Contre-Regards

par Michel SANTO

Des principes et des intérêts, en politique notamment…

 

     

Ces élections régionales et départementales,  montrent, s’il le fallait, que les principes, en politique si souvent invoqués par les partis, sont d’abord et surtout indexés sur des rapports de forces entre alliés potentiels – et adversaires – et conditionnés par les modes de scrutin. Ainsi, dans ma région Occitanie – élection à la proportionnelle –, avec  40% au 1er tour, le PS de madame Delga envoie balader les Verts et la France Insoumise, jugés, sans appel, totalement « incompatibles » ; tandis que Madame Sandragné, sa collègue socialiste, présidente du Conseil Départemental de l’Aude, où les élections se font au scrutin majoritaire à deux tours, elle, s’est alliée, sans barguigner, dès le premier tour, et sans état d’âme philosophico-politique, aux mêmes Verts finalement expulsés par madame Delga du futur Conseil Régional. Et que dire de madame Pulvar, tête de liste PS en Ile de France, qui, avec un petit 11%, ardente et chaleureuse à présent, fusionne sa liste avec celle des Verts, arrivés devant elle, et la France Insoumise…

Bref ! à 40% on a des principes et à 11, des intérêts… (Je précise que le même point de vue pourrait s’appliquer à d’autres exemples du/ou des camps d’en face)

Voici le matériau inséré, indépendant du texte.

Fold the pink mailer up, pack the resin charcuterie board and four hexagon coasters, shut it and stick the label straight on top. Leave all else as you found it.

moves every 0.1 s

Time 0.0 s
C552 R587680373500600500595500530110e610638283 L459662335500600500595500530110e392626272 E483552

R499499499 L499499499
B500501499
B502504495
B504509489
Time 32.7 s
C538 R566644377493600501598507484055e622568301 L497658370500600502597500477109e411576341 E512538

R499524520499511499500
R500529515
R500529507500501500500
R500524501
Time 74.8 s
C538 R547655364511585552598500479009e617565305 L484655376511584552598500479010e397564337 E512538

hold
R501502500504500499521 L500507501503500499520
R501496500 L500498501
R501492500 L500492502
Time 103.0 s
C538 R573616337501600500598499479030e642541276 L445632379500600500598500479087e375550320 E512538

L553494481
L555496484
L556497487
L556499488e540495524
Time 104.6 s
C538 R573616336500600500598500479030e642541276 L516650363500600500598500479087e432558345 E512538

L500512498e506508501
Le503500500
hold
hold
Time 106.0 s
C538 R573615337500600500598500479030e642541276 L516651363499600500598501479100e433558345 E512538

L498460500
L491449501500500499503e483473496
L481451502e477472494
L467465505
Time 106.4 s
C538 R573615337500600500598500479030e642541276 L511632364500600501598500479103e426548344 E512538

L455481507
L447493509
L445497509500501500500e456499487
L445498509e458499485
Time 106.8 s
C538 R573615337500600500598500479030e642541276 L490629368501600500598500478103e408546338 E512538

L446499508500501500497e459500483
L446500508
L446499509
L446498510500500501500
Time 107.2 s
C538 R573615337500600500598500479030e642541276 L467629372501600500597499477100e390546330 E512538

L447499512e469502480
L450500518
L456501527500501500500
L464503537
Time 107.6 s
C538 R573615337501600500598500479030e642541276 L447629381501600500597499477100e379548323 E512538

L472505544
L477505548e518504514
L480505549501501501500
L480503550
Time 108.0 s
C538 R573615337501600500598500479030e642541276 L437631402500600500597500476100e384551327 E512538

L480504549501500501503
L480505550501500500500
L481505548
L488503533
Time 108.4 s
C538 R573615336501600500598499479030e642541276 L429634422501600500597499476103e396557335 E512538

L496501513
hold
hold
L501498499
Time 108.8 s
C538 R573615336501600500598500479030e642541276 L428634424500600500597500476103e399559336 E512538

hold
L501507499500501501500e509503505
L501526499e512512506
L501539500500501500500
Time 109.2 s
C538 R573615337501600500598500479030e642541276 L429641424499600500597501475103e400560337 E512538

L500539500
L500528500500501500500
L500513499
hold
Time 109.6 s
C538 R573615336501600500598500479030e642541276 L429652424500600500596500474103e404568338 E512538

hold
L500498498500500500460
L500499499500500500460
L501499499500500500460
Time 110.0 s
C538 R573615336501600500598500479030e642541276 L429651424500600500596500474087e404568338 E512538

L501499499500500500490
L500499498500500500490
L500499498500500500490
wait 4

Dix lignes pour expliquer la désertion civique constatée lors de ces élections locales.

 

En pensant précisément au vote d’hier, je crois surtout que les français ont sauté ces élections et se réservent pour la seule qui compte vraiment à leurs yeux, hélas ! , la présidentielle ; présidentielle qui, de surcroît, aura lieu dans moins d’un an… Comment en serait-il autrement en effet quand les médias ne cessent de nous projeter en 2022 en mettant en scène le seul duel entre le Président sortant et la candidate du RN ?

J’ai vécu un bien étrange moment dans mon bureau de vote…

J’ai quitté ma cabane de bord de mer hier soir et fait les quinze kilomètres qui me séparent de ma résidence, afin d’y pouvoir voter le plus tôt possible. Je voulais éviter à tout prix de trop longues files d’attente devant les isoloirs et ne pas subir la très forte chaleur des jours précédents dans la « salle des mariages » de l’Hôtel de Ville – salle pour l’occasion exceptionnellement consacrée à la votation républicaine.